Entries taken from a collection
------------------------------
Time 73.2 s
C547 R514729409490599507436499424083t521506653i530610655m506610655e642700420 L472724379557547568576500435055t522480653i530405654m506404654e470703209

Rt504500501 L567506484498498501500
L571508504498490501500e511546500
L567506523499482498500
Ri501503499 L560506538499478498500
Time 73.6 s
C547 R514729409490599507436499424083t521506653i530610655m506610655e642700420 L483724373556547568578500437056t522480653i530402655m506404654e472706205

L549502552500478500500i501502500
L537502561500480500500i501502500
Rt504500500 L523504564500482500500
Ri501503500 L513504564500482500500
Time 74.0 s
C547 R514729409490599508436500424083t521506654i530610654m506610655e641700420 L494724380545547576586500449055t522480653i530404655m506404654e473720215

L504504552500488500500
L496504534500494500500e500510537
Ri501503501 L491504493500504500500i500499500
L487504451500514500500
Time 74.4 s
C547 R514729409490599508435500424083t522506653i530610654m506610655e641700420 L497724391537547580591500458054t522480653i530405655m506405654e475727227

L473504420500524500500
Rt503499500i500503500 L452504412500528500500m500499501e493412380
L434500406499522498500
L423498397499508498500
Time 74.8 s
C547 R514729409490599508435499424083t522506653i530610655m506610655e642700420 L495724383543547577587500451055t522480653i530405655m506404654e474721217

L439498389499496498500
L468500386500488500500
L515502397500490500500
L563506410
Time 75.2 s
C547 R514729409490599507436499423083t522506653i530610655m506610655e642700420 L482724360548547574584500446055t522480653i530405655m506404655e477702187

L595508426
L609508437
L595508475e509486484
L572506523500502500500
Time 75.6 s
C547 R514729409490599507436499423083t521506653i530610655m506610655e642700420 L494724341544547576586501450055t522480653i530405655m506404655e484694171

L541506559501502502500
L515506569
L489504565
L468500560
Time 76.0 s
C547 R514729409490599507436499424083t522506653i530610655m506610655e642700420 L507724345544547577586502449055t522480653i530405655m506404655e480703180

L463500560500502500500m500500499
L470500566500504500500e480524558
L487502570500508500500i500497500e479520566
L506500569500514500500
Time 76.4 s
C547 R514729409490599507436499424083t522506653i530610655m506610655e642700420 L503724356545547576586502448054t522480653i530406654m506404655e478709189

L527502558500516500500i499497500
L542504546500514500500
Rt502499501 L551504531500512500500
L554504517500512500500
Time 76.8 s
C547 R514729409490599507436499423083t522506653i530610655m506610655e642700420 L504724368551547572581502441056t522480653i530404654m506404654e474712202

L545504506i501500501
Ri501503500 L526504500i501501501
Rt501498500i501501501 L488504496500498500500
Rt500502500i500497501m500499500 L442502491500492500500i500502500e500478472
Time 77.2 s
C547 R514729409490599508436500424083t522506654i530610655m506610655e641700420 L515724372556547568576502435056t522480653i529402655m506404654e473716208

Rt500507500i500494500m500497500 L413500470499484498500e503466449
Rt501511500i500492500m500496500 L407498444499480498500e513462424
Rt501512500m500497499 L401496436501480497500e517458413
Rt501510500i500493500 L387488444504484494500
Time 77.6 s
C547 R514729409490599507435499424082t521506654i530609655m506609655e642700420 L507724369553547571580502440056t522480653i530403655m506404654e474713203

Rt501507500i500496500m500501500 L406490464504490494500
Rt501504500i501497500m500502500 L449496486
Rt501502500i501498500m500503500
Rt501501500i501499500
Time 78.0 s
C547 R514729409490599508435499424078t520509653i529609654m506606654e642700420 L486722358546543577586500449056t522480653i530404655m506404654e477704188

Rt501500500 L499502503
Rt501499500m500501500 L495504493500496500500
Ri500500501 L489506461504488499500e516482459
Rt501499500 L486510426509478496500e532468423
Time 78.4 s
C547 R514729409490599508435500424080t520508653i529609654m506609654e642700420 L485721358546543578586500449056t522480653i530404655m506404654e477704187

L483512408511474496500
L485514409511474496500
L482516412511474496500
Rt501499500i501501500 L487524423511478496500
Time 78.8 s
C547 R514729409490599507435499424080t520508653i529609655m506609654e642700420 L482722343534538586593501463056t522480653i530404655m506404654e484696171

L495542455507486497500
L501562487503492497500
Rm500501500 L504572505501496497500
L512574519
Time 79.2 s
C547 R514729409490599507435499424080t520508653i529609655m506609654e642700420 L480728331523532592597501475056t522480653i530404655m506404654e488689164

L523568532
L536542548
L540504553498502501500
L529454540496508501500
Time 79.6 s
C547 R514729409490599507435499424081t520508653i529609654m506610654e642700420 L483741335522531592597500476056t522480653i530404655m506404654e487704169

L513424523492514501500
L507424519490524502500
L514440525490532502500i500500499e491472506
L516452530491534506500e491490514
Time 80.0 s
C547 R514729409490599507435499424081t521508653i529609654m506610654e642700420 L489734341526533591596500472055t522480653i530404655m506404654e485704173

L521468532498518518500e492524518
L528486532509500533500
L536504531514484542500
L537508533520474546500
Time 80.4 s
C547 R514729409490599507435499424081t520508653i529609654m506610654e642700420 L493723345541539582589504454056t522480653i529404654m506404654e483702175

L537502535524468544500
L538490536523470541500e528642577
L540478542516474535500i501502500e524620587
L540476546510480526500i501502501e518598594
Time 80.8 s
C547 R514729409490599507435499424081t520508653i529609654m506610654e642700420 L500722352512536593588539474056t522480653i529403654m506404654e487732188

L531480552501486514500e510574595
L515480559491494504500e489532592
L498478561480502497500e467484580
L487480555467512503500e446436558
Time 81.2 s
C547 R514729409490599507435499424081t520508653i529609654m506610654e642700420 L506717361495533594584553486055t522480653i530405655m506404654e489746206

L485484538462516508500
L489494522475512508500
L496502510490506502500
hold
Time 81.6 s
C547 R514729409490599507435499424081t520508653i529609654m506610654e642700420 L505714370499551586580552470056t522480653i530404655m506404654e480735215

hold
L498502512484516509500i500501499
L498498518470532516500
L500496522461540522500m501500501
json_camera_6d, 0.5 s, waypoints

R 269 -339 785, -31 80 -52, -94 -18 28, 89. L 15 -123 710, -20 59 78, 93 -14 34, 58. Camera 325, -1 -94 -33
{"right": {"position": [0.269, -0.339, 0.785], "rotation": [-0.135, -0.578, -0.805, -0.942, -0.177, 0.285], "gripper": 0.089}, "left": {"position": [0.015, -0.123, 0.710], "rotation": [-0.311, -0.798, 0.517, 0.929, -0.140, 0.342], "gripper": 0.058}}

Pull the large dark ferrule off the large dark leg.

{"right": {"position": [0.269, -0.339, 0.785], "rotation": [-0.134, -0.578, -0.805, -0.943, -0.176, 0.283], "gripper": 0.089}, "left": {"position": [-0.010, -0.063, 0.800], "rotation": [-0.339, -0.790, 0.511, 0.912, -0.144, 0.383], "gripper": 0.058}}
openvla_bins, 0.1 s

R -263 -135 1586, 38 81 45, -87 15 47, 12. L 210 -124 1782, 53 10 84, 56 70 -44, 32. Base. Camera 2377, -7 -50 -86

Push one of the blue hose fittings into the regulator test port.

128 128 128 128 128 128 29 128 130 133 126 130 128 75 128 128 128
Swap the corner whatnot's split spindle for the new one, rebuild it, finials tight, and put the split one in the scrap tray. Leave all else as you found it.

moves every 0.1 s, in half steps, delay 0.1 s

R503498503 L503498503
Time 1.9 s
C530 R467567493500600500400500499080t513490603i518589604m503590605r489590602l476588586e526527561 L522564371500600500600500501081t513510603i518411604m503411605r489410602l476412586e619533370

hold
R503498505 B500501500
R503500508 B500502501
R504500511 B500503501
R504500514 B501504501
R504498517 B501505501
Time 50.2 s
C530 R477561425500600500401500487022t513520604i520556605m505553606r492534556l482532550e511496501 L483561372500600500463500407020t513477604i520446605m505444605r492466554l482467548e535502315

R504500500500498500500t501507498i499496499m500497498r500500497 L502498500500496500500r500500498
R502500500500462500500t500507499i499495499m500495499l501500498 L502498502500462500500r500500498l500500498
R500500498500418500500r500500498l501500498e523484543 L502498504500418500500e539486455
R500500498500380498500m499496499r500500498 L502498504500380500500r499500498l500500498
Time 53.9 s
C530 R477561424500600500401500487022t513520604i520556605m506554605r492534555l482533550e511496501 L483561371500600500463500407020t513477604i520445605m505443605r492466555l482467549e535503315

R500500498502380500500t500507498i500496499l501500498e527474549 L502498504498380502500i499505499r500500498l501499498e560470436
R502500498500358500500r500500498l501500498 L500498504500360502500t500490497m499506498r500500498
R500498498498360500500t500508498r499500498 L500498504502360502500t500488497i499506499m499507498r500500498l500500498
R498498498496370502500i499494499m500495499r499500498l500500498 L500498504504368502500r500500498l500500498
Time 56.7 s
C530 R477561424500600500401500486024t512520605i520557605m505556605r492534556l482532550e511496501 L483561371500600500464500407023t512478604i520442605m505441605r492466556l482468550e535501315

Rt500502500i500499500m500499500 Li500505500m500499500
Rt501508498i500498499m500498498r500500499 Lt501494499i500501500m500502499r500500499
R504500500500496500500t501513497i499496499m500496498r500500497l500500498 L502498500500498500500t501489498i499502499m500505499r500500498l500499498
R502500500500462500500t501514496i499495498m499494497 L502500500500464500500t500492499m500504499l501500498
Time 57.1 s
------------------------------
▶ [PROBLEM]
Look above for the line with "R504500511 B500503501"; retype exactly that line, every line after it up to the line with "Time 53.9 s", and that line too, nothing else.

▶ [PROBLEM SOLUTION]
R504500511 B500503501
R504500514 B501504501
R504498517 B501505501
Time 50.2 s
C530 R477561425500600500401500487022t513520604i520556605m505553606r492534556l482532550e511496501 L483561372500600500463500407020t513477604i520446605m505444605r492466554l482467548e535502315

R504500500500498500500t501507498i499496499m500497498r500500497 L502498500500496500500r500500498
R502500500500462500500t500507499i499495499m500495499l501500498 L502498502500462500500r500500498l500500498
R500500498500418500500r500500498l501500498e523484543 L502498504500418500500e539486455
R500500498500380498500m499496499r500500498 L502498504500380500500r499500498l500500498
Time 53.9 s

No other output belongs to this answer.